The Semiconductor 3x ETF (SOXL) has now delivered a 25x return over five years, including a gain of 268% over the past 12 months. Given the current market trends, there may be an “artificial intelligence mega bubble ahead,” and it could be much larger than all prior market bubbles.
Extraordinary Productivity & Innovation
There are many reasons why an AI mega bubble may be ahead. The productivity and innovation enhancements from AI are widely expected to dwarf all of humanity’s prior advancements by a wide margin.
SoftBank CEO, Masayoshi Son, said he expects “machines will reach IQs of 10,000 (U.S. Mensa accepts IQ scores around 130),” and Elon Musk’s Neuralink is building “brain-computer interfaces (BCIs)” which are “chips that can increase human storage and processing power.”
World’s Largest Private Equity Fund
The competitive advantage for governments, businesses, and individuals may all depend on their respective AI strategy and risk management. Early this year, 60 Minutes reported that AI is set to revolutionize the military, and SoftBank announced plans to control 90% of the chip market through a $93 billion Vision Fund, the world’s largest private equity fund.
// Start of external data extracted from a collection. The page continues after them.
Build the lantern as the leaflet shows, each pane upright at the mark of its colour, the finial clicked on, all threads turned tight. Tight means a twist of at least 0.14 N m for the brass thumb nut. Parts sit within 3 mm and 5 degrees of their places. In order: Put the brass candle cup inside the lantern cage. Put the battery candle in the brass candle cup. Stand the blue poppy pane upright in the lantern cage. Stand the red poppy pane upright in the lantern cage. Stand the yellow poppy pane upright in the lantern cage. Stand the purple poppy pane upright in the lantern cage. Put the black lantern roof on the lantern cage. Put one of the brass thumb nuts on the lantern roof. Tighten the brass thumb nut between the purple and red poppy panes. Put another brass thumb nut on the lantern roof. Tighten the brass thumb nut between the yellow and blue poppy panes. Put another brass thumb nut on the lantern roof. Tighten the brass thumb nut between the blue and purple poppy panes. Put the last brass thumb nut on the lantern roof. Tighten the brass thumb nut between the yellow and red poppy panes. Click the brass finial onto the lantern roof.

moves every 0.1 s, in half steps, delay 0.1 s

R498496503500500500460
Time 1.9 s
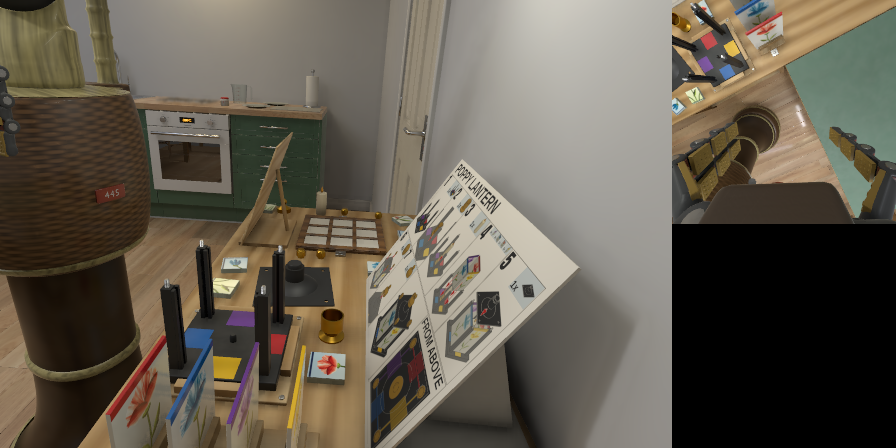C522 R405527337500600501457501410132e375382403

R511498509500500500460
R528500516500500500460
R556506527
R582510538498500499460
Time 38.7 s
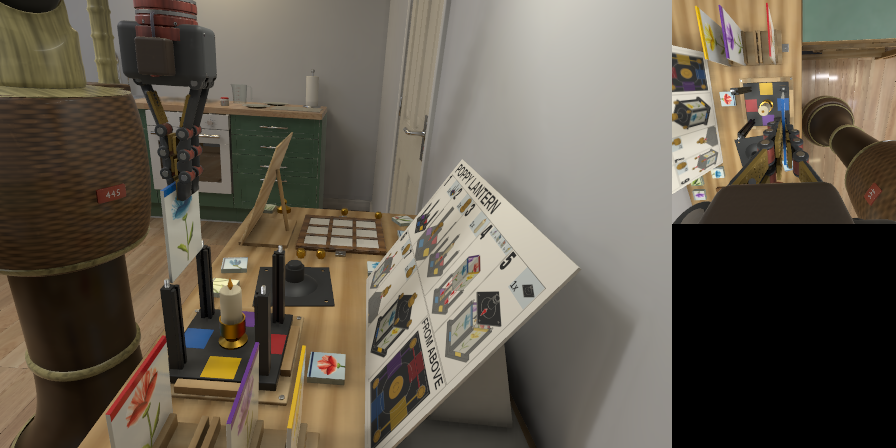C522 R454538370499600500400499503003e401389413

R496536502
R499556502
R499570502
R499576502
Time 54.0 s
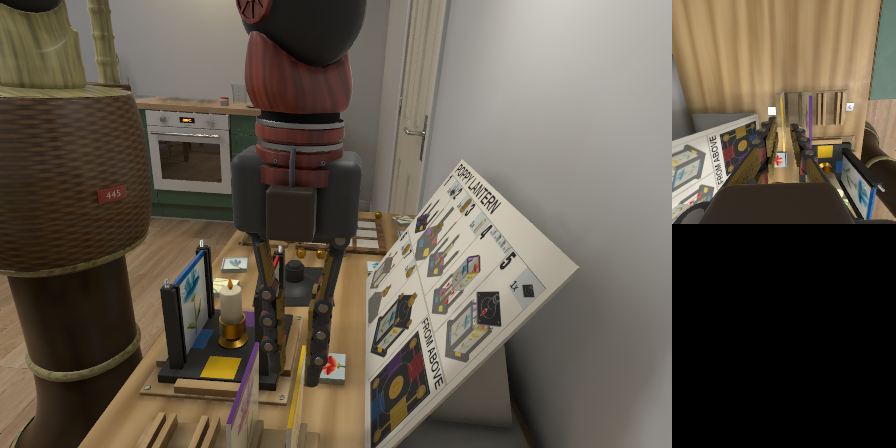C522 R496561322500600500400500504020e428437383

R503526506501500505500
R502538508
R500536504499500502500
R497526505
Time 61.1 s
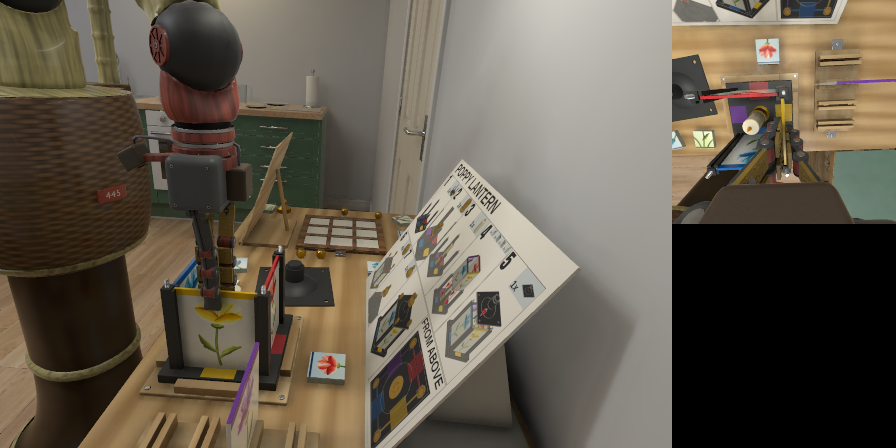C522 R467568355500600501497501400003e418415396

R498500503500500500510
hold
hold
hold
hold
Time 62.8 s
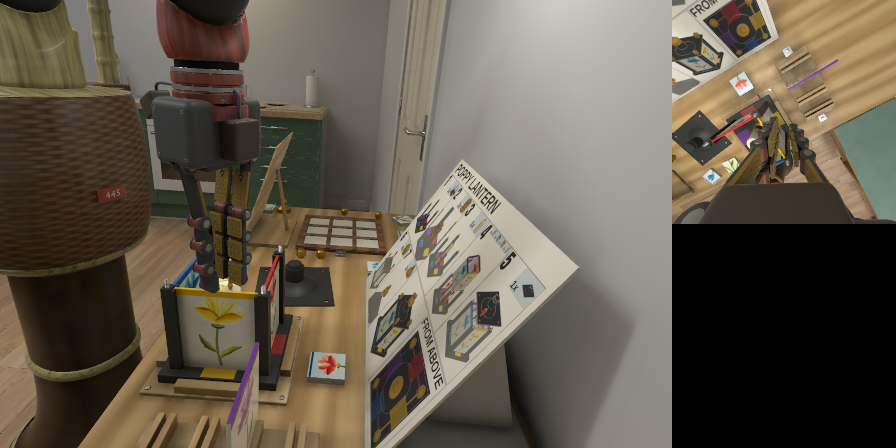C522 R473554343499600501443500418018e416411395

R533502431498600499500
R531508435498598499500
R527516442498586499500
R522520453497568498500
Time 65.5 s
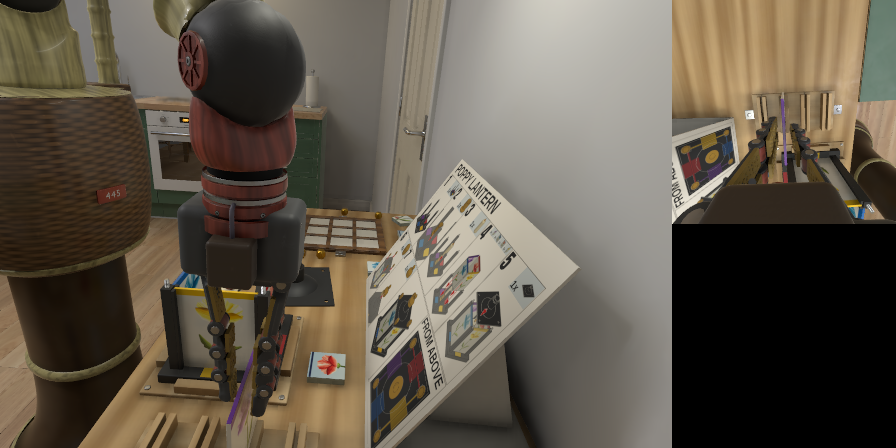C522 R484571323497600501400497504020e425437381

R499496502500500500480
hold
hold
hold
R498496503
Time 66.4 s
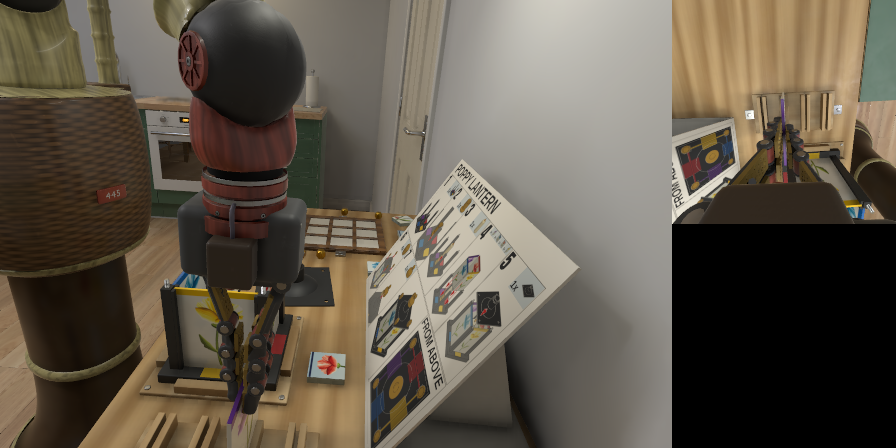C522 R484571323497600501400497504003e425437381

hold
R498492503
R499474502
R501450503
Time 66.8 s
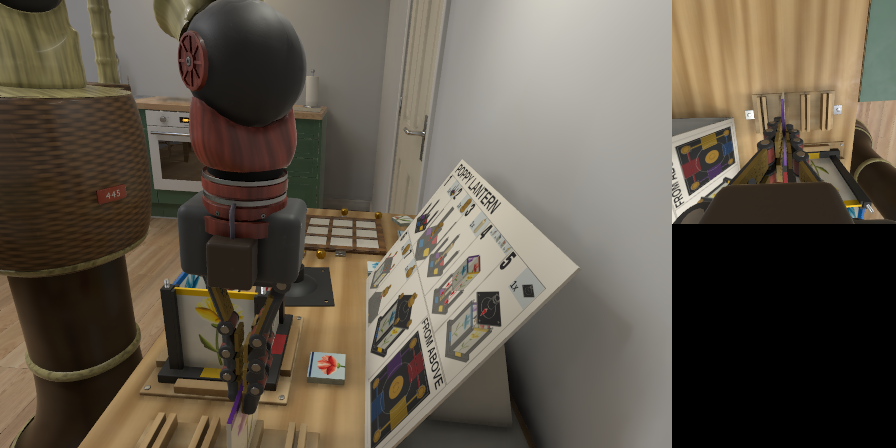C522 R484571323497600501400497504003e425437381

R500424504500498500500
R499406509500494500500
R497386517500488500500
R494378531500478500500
While there are countless risks to consider, investors may become somewhat euphoric when they see extraordinary new innovations, such as autonomous cars, hoverboards, and even flying cars. Overall, the combination of AI driven innovation, semiconductor merger mania, and leveraged ETFs, may help to fuel the next market bubble.
Given our experience managing the past two market crashes, volatility is always expected, especially in technology. While we believe this AI mega bubble may not peak until 2021 or 2022, we strongly recommend that investors employ strict overriding risk controls, and/or trend following trading discipline, in order to invest in semiconductors, with or without leverage.